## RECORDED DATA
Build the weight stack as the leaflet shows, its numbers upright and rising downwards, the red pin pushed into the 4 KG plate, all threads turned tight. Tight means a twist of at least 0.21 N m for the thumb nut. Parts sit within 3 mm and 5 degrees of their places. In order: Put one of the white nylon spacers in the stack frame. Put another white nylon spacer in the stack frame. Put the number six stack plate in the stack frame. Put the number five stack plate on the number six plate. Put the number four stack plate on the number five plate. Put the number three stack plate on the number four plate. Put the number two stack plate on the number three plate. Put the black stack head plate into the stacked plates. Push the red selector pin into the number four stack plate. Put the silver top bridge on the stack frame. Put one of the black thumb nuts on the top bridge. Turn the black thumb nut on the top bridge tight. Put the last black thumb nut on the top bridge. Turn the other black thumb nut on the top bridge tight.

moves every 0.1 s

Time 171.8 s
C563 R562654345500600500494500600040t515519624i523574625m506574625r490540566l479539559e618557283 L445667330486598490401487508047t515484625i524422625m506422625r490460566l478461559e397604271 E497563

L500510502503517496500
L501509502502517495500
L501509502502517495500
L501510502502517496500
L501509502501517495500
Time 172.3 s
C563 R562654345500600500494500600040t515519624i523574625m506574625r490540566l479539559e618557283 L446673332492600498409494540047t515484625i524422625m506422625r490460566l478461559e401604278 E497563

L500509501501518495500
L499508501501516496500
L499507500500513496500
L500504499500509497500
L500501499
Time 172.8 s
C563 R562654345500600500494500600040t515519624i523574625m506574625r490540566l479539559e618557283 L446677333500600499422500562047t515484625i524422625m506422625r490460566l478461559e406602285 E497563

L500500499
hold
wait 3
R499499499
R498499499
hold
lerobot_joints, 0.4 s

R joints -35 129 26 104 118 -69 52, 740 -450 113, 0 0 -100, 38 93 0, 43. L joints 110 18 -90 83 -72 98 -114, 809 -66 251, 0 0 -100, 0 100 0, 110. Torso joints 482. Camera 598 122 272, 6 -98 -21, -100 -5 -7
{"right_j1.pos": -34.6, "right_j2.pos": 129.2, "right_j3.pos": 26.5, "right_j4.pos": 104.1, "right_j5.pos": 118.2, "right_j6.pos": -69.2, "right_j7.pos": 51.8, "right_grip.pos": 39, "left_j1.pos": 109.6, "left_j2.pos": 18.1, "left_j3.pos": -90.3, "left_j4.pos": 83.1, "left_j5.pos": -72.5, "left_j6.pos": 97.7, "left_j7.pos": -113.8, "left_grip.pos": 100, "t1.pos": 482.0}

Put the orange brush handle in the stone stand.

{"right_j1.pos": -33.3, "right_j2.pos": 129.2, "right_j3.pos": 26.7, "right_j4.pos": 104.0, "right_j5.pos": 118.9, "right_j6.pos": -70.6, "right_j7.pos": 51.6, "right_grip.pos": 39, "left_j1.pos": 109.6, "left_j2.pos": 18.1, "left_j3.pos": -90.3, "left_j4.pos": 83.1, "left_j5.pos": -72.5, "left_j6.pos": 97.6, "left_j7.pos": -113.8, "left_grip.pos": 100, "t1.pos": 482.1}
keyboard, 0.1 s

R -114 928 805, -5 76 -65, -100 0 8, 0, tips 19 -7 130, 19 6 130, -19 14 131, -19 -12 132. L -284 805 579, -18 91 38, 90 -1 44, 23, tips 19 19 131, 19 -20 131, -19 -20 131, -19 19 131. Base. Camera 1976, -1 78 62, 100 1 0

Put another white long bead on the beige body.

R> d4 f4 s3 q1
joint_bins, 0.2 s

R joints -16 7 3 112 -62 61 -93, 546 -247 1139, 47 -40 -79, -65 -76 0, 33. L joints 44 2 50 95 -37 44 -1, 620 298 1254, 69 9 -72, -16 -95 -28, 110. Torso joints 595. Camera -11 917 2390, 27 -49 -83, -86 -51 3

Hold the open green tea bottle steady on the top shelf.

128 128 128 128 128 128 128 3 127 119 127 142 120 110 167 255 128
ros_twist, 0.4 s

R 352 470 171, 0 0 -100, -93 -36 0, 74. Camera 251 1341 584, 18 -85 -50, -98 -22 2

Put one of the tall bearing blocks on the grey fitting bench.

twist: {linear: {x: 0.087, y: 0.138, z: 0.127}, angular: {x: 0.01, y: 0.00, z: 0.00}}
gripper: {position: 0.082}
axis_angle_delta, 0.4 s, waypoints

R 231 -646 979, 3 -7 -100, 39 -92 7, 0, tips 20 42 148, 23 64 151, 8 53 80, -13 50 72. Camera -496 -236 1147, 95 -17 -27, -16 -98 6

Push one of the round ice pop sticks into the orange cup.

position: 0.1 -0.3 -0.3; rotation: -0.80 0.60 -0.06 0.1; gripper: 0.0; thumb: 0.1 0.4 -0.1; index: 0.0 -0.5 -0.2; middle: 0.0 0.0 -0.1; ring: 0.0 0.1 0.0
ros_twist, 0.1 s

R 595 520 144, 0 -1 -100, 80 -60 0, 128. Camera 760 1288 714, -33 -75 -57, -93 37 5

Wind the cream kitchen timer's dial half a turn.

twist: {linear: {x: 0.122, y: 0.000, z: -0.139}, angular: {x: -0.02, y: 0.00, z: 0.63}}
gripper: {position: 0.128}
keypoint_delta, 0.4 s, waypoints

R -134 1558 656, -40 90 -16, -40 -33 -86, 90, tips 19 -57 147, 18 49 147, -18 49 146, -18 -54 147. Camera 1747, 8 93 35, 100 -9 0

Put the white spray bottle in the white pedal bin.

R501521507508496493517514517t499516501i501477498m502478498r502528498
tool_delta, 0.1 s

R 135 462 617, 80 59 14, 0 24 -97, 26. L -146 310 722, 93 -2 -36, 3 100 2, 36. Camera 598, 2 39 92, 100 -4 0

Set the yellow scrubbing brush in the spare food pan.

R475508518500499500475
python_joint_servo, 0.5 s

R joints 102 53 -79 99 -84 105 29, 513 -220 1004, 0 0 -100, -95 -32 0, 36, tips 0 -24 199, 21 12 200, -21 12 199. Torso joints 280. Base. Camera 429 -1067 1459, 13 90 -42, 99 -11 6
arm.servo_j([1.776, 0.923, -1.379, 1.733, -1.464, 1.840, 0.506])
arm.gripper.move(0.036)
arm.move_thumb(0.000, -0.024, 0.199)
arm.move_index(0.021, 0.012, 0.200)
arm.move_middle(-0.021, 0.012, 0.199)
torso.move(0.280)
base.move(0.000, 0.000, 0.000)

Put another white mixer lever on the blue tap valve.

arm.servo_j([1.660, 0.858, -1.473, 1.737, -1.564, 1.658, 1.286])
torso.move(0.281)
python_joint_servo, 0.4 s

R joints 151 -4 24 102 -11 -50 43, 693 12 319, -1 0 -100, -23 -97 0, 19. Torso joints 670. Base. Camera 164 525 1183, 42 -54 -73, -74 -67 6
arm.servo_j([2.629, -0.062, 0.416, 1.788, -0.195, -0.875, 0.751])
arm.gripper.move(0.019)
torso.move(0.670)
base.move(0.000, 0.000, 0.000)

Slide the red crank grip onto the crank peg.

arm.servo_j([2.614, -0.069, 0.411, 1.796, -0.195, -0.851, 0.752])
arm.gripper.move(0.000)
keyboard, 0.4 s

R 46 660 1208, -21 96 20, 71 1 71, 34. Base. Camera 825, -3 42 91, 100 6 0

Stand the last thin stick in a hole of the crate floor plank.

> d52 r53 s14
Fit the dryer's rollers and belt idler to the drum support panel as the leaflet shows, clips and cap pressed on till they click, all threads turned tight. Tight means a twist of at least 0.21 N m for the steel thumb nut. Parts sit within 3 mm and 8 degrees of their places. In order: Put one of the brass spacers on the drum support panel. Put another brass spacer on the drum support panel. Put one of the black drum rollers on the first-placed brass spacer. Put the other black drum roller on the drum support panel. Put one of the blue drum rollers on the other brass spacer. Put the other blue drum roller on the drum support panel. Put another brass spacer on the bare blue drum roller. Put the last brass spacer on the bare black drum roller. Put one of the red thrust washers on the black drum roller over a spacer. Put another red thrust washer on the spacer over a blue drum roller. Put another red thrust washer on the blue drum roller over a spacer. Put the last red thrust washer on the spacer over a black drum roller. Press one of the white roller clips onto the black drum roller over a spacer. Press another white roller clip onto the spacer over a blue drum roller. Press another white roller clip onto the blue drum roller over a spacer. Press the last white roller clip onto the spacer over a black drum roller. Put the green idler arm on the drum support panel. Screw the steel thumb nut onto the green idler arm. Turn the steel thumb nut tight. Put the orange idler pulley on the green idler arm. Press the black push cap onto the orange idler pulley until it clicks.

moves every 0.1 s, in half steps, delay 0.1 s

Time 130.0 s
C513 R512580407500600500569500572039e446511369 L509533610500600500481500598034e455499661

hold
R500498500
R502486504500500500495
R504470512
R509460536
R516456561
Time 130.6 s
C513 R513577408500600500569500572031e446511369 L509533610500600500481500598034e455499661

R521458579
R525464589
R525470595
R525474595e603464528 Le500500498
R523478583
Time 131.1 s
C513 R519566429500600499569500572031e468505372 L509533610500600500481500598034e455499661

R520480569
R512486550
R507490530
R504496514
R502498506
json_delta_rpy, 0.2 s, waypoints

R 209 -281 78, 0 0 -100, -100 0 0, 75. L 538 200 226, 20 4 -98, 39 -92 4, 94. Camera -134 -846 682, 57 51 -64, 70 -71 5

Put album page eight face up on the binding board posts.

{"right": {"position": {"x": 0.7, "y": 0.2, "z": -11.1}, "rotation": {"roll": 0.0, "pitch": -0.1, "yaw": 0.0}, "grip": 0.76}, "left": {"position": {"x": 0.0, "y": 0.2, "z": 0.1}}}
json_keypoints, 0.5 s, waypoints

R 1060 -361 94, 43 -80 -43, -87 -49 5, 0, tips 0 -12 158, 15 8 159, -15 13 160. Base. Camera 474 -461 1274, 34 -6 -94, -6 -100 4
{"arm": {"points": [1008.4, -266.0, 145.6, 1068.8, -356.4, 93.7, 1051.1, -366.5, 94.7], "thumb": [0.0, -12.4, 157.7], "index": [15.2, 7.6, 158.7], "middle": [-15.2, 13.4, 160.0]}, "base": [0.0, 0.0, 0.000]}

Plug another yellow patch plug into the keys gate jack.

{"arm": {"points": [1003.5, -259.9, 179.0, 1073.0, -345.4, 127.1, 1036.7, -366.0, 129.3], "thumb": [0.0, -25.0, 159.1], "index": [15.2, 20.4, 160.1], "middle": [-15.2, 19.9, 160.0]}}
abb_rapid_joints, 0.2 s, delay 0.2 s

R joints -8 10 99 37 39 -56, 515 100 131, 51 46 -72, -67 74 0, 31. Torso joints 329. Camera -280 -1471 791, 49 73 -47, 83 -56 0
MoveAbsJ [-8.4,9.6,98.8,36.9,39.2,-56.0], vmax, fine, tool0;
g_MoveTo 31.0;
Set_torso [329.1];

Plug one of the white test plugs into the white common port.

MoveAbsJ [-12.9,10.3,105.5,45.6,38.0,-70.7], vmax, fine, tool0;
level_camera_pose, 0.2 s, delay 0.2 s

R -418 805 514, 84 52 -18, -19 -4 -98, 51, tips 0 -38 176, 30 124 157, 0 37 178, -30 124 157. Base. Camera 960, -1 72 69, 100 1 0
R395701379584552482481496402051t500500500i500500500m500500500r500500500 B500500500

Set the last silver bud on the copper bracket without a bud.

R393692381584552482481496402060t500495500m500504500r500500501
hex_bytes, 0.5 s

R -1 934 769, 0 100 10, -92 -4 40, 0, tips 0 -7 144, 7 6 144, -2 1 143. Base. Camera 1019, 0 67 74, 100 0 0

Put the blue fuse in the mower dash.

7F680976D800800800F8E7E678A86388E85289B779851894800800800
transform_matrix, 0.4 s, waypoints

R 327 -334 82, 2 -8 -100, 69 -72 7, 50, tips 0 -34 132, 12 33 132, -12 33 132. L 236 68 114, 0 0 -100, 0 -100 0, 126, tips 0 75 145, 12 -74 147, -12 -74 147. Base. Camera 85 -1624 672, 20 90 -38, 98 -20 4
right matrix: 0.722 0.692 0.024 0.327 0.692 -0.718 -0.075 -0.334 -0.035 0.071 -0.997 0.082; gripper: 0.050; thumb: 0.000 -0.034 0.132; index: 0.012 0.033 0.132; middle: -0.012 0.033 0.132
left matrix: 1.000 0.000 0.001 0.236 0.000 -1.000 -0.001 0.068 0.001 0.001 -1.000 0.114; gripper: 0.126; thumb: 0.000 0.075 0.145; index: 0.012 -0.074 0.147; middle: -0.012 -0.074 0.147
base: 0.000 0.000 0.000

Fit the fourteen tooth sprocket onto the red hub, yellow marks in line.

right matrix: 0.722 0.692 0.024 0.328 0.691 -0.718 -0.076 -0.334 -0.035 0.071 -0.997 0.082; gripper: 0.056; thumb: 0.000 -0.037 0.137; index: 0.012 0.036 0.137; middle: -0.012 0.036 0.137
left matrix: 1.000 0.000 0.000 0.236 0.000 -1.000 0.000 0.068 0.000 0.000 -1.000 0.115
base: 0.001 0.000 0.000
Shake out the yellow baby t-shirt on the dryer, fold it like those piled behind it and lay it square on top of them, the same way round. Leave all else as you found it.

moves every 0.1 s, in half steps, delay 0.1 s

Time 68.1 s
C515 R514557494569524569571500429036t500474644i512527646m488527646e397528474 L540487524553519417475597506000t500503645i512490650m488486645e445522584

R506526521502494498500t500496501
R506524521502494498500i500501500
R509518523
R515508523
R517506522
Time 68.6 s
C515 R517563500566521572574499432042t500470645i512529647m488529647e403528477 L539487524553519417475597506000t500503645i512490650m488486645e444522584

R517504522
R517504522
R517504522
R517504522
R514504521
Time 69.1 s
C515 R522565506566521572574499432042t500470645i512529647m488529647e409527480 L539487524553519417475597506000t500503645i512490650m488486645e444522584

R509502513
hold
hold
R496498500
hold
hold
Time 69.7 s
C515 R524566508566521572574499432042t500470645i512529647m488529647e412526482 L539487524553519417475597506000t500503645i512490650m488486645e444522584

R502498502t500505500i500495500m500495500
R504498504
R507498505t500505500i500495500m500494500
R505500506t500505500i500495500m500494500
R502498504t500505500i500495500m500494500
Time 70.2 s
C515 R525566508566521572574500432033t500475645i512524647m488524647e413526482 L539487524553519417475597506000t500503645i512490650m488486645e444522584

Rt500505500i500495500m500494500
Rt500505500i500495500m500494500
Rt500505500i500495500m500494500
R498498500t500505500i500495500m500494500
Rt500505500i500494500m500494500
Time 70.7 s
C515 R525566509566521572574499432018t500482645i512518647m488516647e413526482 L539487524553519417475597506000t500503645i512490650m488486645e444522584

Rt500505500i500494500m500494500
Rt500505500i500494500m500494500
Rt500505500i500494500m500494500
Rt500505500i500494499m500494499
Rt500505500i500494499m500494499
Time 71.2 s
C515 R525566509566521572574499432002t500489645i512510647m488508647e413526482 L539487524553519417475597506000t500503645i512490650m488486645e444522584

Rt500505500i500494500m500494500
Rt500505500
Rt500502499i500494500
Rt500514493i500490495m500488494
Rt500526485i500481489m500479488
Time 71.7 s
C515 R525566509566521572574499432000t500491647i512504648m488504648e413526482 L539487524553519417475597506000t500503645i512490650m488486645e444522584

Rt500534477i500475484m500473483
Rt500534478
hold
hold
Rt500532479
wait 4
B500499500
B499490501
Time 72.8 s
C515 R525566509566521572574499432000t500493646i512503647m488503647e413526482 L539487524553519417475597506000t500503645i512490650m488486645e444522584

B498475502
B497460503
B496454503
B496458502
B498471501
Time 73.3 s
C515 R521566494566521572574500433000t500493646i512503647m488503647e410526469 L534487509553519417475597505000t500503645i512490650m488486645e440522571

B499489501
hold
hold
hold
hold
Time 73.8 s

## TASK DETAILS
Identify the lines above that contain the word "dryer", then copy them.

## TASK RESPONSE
Fit the dryer's rollers and belt idler to the drum support panel as the leaflet shows, clips and cap pressed on till they click, all threads turned tight. Tight means a twist of at least 0.21 N m for the steel thumb nut. Parts sit within 3 mm and 8 degrees of their places. In order: Put one of the brass spacers on the drum support panel. Put another brass spacer on the drum support panel. Put one of the black drum rollers on the first-placed brass spacer. Put the other black drum roller on the drum support panel. Put one of the blue drum rollers on the other brass spacer. Put the other blue drum roller on the drum support panel. Put another brass spacer on the bare blue drum roller. Put the last brass spacer on the bare black drum roller. Put one of the red thrust washers on the black drum roller over a spacer. Put another red thrust washer on the spacer over a blue drum roller. Put another red thrust washer on the blue drum roller over a spacer. Put the last red thrust washer on the spacer over a black drum roller. Press one of the white roller clips onto the black drum roller over a spacer. Press another white roller clip onto the spacer over a blue drum roller. Press another white roller clip onto the blue drum roller over a spacer. Press the last white roller clip onto the spacer over a black drum roller. Put the green idler arm on the drum support panel. Screw the steel thumb nut onto the green idler arm. Turn the steel thumb nut tight. Put the orange idler pulley on the green idler arm. Press the black push cap onto the orange idler pulley until it clicks.
Shake out the yellow baby t-shirt on the dryer, fold it like those piled behind it and lay it square on top of them, the same way round. Leave all else as you found it.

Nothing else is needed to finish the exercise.